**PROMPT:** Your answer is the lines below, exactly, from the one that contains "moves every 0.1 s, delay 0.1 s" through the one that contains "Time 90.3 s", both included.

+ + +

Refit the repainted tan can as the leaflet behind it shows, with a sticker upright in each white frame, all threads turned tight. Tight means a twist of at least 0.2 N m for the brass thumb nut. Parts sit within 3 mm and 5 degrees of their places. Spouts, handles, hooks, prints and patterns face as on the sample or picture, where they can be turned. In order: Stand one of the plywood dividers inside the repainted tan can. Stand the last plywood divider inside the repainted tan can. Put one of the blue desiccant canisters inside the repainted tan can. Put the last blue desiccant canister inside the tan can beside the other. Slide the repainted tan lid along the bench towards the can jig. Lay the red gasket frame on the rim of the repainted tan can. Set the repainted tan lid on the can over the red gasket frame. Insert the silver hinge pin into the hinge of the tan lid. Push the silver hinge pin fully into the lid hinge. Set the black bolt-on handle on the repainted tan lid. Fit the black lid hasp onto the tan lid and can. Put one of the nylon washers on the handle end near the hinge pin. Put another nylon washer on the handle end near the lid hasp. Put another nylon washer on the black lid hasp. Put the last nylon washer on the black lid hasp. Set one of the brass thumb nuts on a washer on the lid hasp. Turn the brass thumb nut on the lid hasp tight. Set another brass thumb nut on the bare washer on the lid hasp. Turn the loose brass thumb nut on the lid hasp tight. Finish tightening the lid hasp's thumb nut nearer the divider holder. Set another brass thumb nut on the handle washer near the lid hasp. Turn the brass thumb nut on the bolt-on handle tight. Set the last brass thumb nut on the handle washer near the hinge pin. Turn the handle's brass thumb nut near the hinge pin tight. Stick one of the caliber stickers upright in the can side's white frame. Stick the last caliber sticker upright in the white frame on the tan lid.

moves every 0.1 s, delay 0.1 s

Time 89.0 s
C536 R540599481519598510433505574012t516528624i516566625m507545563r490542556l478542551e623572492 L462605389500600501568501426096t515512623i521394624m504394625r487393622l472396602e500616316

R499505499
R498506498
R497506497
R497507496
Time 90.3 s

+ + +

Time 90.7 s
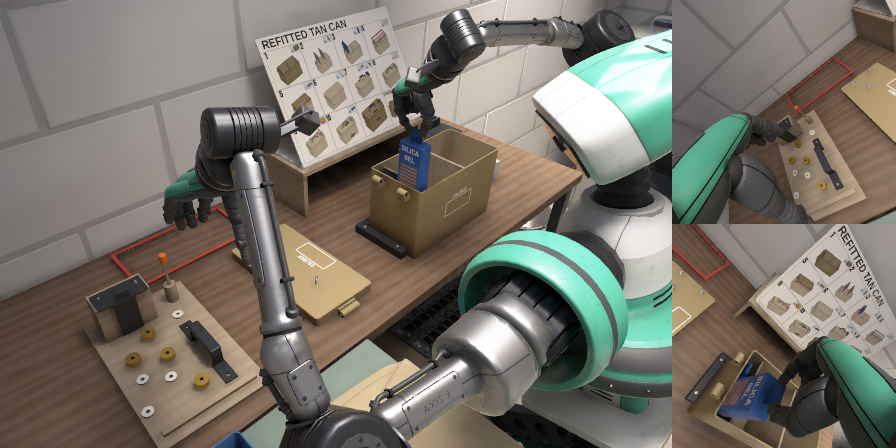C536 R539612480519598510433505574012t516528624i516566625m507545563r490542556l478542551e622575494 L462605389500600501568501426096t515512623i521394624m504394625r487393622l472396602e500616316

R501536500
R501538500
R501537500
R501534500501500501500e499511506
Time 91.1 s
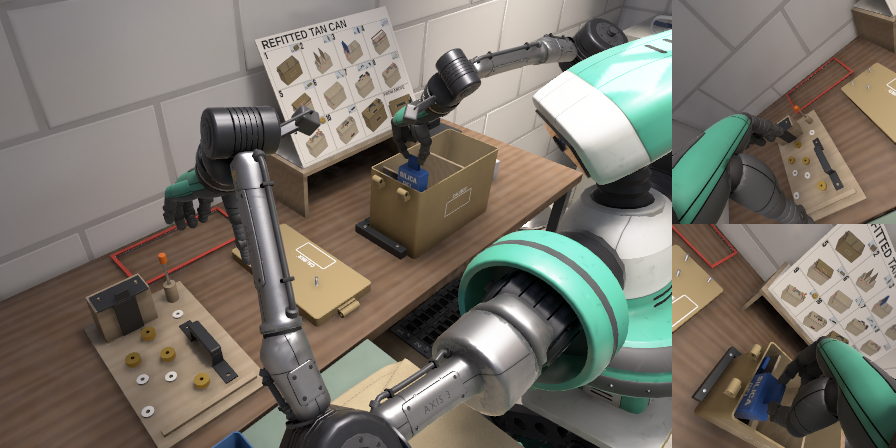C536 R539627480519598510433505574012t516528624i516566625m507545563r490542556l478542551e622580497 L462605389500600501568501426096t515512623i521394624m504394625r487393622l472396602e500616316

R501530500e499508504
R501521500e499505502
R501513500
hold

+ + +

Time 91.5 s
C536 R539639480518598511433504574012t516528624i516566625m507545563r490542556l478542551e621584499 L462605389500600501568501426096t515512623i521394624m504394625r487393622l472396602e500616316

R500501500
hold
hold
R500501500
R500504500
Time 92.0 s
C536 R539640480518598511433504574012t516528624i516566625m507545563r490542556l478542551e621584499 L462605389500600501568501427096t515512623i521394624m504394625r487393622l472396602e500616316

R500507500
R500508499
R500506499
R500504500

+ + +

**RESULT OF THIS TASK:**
moves every 0.1 s, delay 0.1 s

Time 89.0 s
C536 R540599481519598510433505574012t516528624i516566625m507545563r490542556l478542551e623572492 L462605389500600501568501426096t515512623i521394624m504394625r487393622l472396602e500616316

R499505499
R498506498
R497506497
R497507496
Time 90.3 s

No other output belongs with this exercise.